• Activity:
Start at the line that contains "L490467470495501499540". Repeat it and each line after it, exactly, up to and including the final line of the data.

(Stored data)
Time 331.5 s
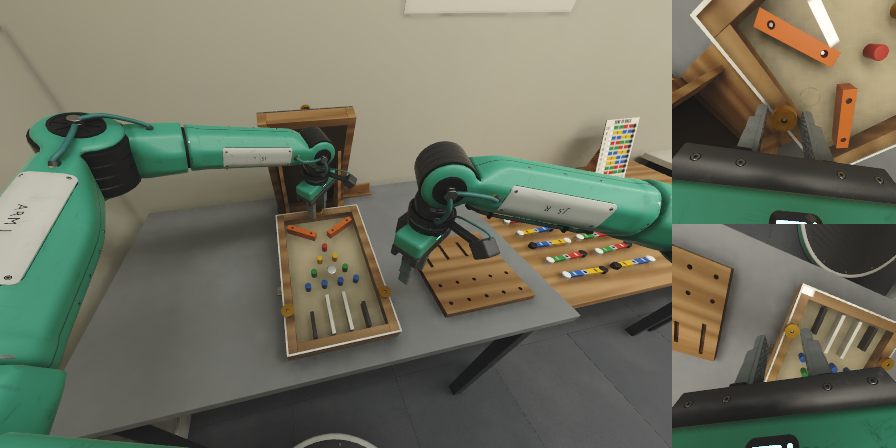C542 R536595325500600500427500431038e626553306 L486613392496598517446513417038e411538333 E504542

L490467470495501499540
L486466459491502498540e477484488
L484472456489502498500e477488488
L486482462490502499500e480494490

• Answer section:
L490467470495501499540
L486466459491502498540e477484488
L484472456489502498500e477488488
L486482462490502499500e480494490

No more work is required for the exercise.